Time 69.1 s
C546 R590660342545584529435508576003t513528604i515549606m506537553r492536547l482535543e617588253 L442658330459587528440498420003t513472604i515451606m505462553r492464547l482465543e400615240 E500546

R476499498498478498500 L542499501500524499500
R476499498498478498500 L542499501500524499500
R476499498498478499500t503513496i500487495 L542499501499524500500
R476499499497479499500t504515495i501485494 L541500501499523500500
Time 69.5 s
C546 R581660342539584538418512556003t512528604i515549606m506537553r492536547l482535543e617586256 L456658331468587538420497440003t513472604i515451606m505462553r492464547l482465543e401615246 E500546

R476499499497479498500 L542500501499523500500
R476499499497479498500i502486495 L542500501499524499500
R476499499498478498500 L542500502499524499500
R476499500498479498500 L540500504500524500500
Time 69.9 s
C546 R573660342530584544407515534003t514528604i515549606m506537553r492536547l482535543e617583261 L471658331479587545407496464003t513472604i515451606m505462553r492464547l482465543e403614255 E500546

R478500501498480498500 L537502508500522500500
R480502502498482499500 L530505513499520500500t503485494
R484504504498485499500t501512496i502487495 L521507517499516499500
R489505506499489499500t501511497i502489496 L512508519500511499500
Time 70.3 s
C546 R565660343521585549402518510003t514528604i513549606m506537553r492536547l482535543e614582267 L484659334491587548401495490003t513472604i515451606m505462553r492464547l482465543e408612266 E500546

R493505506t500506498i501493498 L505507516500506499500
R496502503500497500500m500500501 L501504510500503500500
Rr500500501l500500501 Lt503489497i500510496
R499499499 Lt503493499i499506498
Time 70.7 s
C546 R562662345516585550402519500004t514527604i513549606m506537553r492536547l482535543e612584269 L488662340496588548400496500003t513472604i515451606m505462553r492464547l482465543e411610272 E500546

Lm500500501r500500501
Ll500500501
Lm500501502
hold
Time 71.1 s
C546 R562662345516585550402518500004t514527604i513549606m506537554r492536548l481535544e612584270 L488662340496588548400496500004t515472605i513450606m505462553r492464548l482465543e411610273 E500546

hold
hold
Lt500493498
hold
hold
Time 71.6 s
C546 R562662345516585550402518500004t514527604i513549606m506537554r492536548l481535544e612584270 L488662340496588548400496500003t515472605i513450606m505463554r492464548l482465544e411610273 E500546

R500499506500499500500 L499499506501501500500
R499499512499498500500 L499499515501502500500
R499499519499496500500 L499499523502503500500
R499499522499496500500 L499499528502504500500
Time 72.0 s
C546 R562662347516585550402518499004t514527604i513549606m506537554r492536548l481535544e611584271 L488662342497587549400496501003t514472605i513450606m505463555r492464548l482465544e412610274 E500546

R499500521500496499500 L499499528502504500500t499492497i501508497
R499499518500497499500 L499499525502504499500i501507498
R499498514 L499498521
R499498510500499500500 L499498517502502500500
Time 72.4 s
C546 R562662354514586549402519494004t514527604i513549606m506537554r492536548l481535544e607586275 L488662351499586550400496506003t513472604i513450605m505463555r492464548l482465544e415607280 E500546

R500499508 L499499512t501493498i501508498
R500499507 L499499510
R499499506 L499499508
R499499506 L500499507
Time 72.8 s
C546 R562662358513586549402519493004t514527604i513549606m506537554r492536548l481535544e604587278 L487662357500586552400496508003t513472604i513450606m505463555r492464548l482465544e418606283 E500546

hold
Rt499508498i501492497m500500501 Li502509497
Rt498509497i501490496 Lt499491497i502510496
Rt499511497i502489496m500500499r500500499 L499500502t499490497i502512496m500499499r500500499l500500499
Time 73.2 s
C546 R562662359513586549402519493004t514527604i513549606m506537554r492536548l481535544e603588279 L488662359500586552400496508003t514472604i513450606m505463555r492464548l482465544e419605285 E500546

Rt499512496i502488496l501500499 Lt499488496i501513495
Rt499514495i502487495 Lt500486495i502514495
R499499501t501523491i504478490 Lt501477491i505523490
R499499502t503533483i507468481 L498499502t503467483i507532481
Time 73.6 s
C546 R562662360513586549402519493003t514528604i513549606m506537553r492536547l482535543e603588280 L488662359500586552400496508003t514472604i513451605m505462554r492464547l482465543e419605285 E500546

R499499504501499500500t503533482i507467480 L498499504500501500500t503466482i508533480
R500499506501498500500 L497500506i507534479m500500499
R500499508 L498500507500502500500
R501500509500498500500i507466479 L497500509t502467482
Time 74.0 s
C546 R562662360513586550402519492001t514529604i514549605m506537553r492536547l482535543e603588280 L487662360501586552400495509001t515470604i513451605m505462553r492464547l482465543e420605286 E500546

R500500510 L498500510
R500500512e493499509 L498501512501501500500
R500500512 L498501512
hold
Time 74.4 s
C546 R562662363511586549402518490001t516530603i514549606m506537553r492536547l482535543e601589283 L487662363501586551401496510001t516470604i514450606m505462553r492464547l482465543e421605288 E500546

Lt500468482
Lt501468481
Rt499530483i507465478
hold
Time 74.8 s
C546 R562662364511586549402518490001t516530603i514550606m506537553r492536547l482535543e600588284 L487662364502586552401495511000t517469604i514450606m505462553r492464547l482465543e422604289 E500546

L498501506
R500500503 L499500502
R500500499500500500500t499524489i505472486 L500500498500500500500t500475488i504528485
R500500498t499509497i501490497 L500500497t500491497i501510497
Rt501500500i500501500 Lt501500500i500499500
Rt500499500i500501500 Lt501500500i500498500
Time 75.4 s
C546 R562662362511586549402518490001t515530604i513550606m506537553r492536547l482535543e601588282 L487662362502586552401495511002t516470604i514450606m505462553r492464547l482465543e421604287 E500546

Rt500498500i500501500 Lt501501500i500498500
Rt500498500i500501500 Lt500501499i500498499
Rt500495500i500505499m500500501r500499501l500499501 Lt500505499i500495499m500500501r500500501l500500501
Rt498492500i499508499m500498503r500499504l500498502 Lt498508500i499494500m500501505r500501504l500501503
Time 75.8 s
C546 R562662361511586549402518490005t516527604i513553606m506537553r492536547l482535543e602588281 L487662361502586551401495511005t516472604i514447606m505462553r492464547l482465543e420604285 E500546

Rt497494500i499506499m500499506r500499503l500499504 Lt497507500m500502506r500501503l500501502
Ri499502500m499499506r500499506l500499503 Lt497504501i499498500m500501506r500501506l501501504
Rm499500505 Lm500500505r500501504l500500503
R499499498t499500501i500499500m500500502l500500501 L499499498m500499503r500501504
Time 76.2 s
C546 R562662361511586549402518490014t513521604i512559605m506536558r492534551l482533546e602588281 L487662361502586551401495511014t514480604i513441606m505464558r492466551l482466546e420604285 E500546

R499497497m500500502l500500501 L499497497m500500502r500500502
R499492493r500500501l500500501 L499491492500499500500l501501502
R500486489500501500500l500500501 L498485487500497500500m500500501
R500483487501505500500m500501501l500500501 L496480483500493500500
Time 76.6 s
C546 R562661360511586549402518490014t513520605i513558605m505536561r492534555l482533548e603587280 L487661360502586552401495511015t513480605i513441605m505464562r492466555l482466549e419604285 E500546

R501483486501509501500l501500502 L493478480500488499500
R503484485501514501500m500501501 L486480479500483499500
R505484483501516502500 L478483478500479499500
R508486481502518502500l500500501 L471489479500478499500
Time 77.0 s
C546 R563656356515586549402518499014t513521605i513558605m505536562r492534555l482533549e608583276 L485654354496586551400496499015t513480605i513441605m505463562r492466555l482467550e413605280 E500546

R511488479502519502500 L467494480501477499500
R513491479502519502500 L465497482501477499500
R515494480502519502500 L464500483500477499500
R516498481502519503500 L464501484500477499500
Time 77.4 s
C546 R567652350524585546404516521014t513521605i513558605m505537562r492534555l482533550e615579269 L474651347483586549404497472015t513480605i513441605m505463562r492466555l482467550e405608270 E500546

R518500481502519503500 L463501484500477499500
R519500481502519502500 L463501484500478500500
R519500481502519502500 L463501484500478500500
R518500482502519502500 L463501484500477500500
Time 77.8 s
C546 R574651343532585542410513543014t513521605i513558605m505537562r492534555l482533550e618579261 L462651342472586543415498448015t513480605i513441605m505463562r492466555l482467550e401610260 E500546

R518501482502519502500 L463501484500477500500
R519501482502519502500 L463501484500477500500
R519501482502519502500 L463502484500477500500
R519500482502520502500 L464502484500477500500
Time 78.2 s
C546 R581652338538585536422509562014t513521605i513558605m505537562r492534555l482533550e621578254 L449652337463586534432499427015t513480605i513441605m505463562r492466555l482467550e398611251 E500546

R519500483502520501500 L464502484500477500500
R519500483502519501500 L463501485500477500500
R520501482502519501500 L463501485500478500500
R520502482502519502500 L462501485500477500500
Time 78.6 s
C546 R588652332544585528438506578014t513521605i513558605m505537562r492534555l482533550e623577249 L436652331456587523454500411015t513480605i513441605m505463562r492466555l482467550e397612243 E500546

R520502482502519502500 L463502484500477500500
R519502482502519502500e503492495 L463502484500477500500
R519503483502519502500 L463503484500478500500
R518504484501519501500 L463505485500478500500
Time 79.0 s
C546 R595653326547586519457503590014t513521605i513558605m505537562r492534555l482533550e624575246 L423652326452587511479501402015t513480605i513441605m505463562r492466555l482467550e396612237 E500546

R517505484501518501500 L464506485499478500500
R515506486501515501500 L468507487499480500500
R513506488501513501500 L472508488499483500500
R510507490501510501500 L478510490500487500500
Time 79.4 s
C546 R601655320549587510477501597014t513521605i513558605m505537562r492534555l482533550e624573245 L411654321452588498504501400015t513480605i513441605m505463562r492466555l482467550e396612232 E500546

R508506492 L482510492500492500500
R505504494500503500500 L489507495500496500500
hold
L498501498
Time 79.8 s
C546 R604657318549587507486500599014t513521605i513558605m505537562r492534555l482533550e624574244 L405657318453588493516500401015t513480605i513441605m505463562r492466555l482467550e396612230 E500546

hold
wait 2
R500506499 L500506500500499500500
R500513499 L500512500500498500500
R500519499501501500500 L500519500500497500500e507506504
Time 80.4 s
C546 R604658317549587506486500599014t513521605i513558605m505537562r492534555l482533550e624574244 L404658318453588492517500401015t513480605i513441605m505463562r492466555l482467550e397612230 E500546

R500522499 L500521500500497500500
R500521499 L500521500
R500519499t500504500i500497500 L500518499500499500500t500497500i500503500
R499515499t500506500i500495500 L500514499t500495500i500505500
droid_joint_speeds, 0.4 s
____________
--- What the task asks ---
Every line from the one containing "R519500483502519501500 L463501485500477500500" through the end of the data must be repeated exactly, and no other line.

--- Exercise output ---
R519500483502519501500 L463501485500477500500
R520501482502519501500 L463501485500478500500
R520502482502519502500 L462501485500477500500
Time 78.6 s
C546 R588652332544585528438506578014t513521605i513558605m505537562r492534555l482533550e623577249 L436652331456587523454500411015t513480605i513441605m505463562r492466555l482467550e397612243 E500546

R520502482502519502500 L463502484500477500500
R519502482502519502500e503492495 L463502484500477500500
R519503483502519502500 L463503484500478500500
R518504484501519501500 L463505485500478500500
Time 79.0 s
C546 R595653326547586519457503590014t513521605i513558605m505537562r492534555l482533550e624575246 L423652326452587511479501402015t513480605i513441605m505463562r492466555l482467550e396612237 E500546

R517505484501518501500 L464506485499478500500
R515506486501515501500 L468507487499480500500
R513506488501513501500 L472508488499483500500
R510507490501510501500 L478510490500487500500
Time 79.4 s
C546 R601655320549587510477501597014t513521605i513558605m505537562r492534555l482533550e624573245 L411654321452588498504501400015t513480605i513441605m505463562r492466555l482467550e396612232 E500546

R508506492 L482510492500492500500
R505504494500503500500 L489507495500496500500
hold
L498501498
Time 79.8 s
C546 R604657318549587507486500599014t513521605i513558605m505537562r492534555l482533550e624574244 L405657318453588493516500401015t513480605i513441605m505463562r492466555l482467550e396612230 E500546

hold
wait 2
R500506499 L500506500500499500500
R500513499 L500512500500498500500
R500519499501501500500 L500519500500497500500e507506504
Time 80.4 s
C546 R604658317549587506486500599014t513521605i513558605m505537562r492534555l482533550e624574244 L404658318453588492517500401015t513480605i513441605m505463562r492466555l482467550e397612230 E500546

R500522499 L500521500500497500500
R500521499 L500521500
R500519499t500504500i500497500 L500518499500499500500t500497500i500503500
R499515499t500506500i500495500 L500514499t500495500i500505500
droid_joint_speeds, 0.4 s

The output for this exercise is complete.